Когда трещины в бревнах становились уже слишком заметными, их заливали воском. Воск был из ульев. Дед сам отгонял пчел дымовиком с раскаленными углями (у меня до сих пор шрам от ожога дымовиком), весь облепленный роящимися насекомыми, вытаскивал из ульев соты. Нижний слой воска срезался, закладывался в сепаратор, рукоять сепаратора раскручивалась, и шел мед — цветочный, липовый. С ним все пилось и елось. Запах меда, дед, качающий рукоять маленьких мехов дымовика, — все это потом стало частью фигуры Вечного деда в «Сибириаде».
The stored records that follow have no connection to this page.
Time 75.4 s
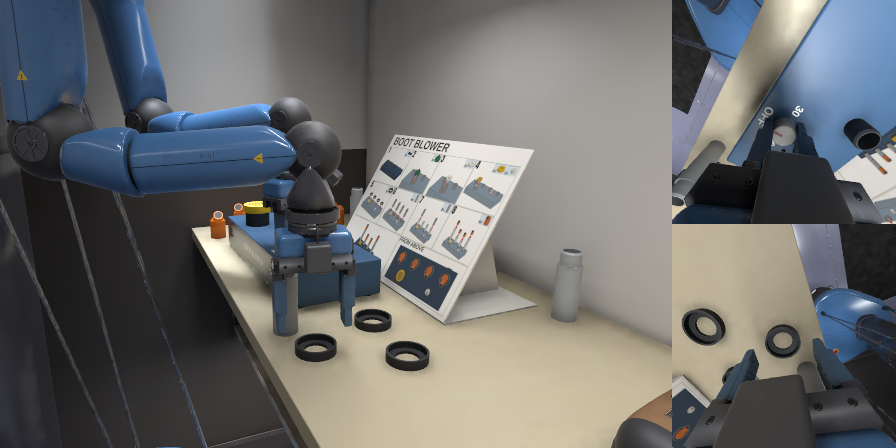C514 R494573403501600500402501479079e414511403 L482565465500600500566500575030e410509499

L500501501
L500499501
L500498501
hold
И «Сибириада», и «Дворянское гнездо», и «Дядя Ваня» полны воспоминании детства. Утром просыпаешься — пахнет медом, кофе и сдобными булками, которые пекла мама. Запах матери. Запах деда — он рано завтракал, пил кофе, к кофе были сдобные булки, сливочное масло и рокфор, хороший рокфор, еще тех, сталинских времен. Запах детства.
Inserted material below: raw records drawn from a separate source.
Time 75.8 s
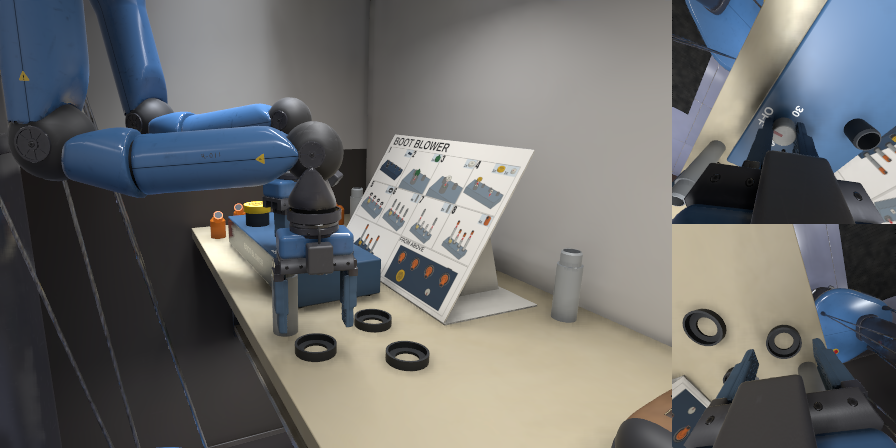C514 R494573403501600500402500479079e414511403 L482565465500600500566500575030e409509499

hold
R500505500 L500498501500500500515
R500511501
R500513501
Перед домом был двор, густо заросший пахучей гусиной травкой, с крохотными цветочками-ромашечками — гуси очень любили ее щипать. Помню, паника во дворе, весь дом приник к окнам: голодный ястреб налетел на курицу, она еще кудахчет, он одной лапой держит, другой — рвет на куски. «Сейчас, сейчас, погодите!» Дядя Миша зарядил шомпольное ружье, навел, спуск!… И только пух от ястреба во все стороны.